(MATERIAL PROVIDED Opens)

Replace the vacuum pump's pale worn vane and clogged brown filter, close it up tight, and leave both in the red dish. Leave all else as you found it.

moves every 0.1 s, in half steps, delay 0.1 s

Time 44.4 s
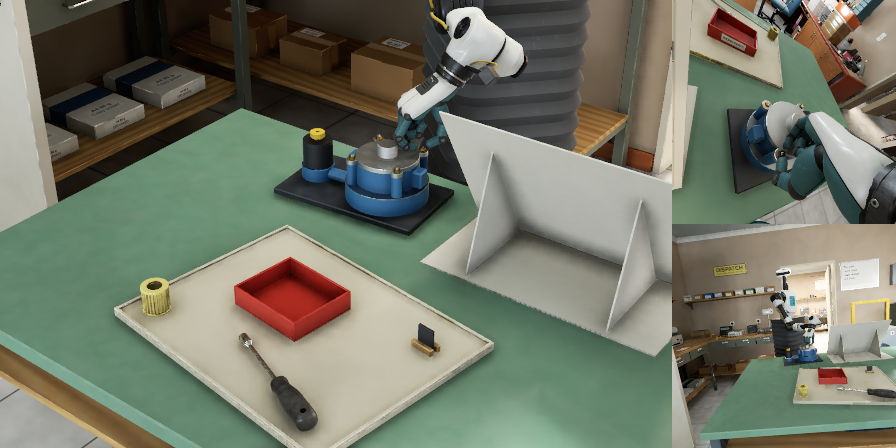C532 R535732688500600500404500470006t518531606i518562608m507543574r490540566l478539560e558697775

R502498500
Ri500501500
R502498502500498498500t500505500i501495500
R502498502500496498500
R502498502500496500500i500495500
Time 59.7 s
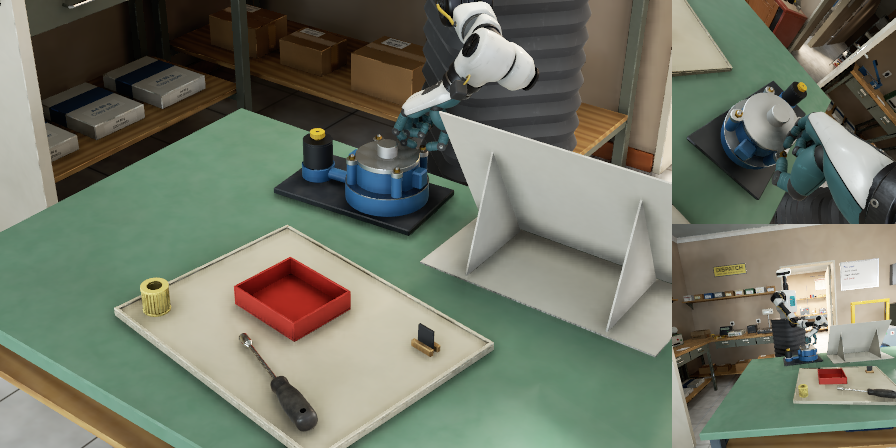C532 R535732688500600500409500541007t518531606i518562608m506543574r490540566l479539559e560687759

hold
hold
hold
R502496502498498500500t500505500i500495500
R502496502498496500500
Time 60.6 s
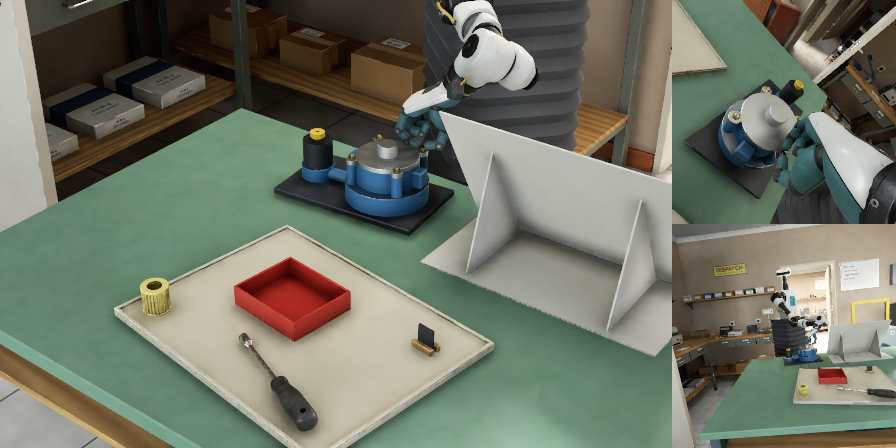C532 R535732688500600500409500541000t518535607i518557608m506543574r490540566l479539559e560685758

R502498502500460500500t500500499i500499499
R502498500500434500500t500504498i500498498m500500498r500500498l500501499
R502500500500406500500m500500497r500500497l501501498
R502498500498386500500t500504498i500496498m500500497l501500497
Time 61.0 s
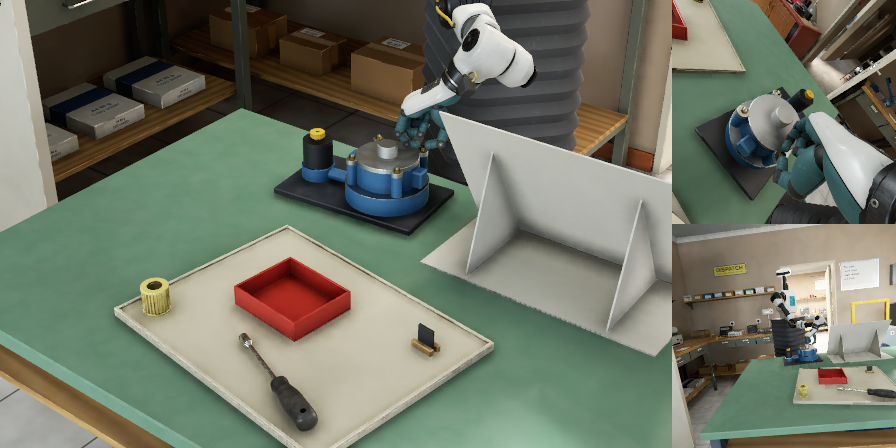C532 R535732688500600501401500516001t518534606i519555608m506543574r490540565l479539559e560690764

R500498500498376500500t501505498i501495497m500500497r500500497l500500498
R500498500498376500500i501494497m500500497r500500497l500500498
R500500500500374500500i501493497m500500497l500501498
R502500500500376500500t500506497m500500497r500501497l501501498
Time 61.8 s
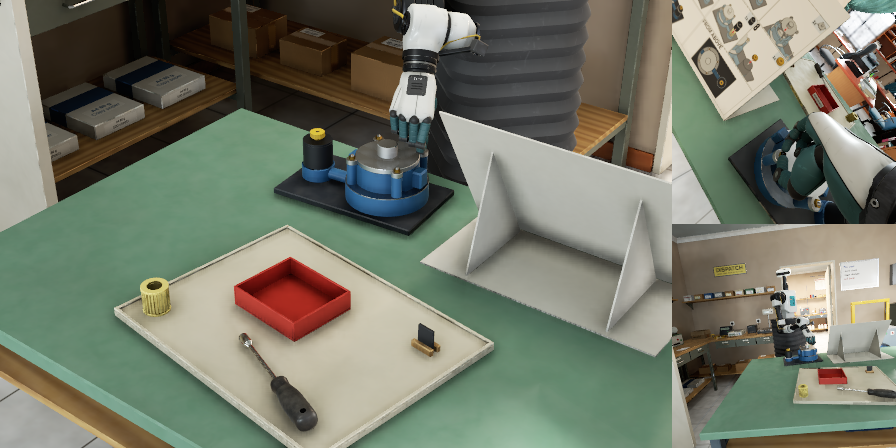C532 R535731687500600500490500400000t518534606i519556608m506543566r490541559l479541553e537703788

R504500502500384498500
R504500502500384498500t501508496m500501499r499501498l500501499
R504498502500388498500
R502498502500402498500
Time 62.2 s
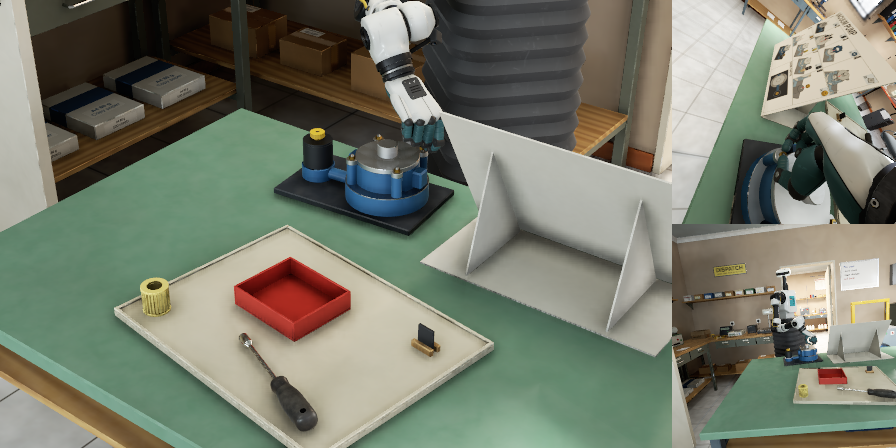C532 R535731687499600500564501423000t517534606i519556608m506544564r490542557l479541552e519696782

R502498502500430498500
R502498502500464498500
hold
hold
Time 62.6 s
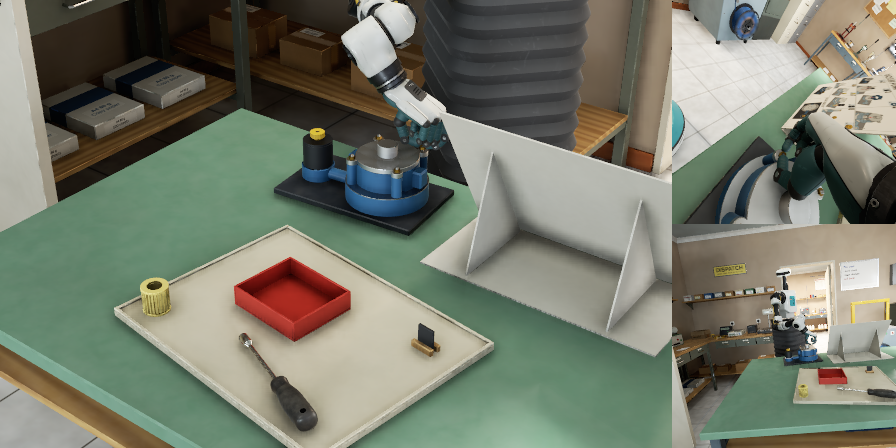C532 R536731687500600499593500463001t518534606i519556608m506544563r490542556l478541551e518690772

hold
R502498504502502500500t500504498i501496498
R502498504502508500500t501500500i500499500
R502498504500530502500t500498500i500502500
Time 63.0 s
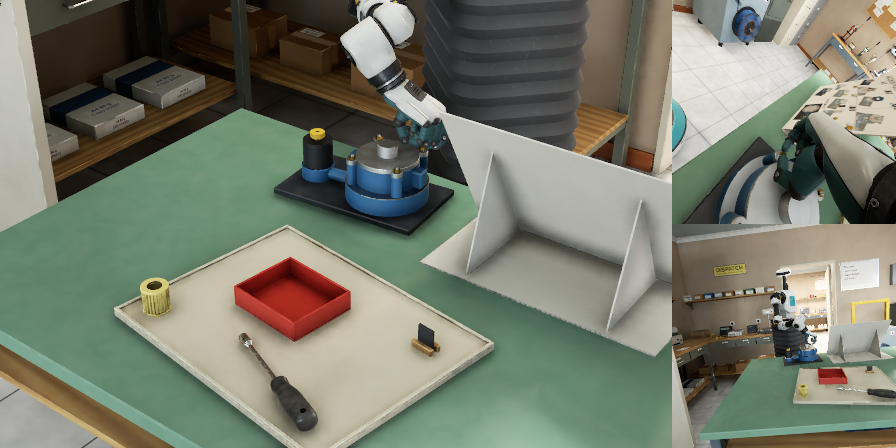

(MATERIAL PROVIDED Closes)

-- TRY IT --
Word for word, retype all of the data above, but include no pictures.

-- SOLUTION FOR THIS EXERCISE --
Replace the vacuum pump's pale worn vane and clogged brown filter, close it up tight, and leave both in the red dish. Leave all else as you found it.

moves every 0.1 s, in half steps, delay 0.1 s

Time 44.4 s
C532 R535732688500600500404500470006t518531606i518562608m507543574r490540566l478539560e558697775

R502498500
Ri500501500
R502498502500498498500t500505500i501495500
R502498502500496498500
R502498502500496500500i500495500
Time 59.7 s
C532 R535732688500600500409500541007t518531606i518562608m506543574r490540566l479539559e560687759

hold
hold
hold
R502496502498498500500t500505500i500495500
R502496502498496500500
Time 60.6 s
C532 R535732688500600500409500541000t518535607i518557608m506543574r490540566l479539559e560685758

R502498502500460500500t500500499i500499499
R502498500500434500500t500504498i500498498m500500498r500500498l500501499
R502500500500406500500m500500497r500500497l501501498
R502498500498386500500t500504498i500496498m500500497l501500497
Time 61.0 s
C532 R535732688500600501401500516001t518534606i519555608m506543574r490540565l479539559e560690764

R500498500498376500500t501505498i501495497m500500497r500500497l500500498
R500498500498376500500i501494497m500500497r500500497l500500498
R500500500500374500500i501493497m500500497l500501498
R502500500500376500500t500506497m500500497r500501497l501501498
Time 61.8 s
C532 R535731687500600500490500400000t518534606i519556608m506543566r490541559l479541553e537703788

R504500502500384498500
R504500502500384498500t501508496m500501499r499501498l500501499
R504498502500388498500
R502498502500402498500
Time 62.2 s
C532 R535731687499600500564501423000t517534606i519556608m506544564r490542557l479541552e519696782

R502498502500430498500
R502498502500464498500
hold
hold
Time 62.6 s
C532 R536731687500600499593500463001t518534606i519556608m506544563r490542556l478541551e518690772

hold
R502498504502502500500t500504498i501496498
R502498504502508500500t501500500i500499500
R502498504500530502500t500498500i500502500
Time 63.0 s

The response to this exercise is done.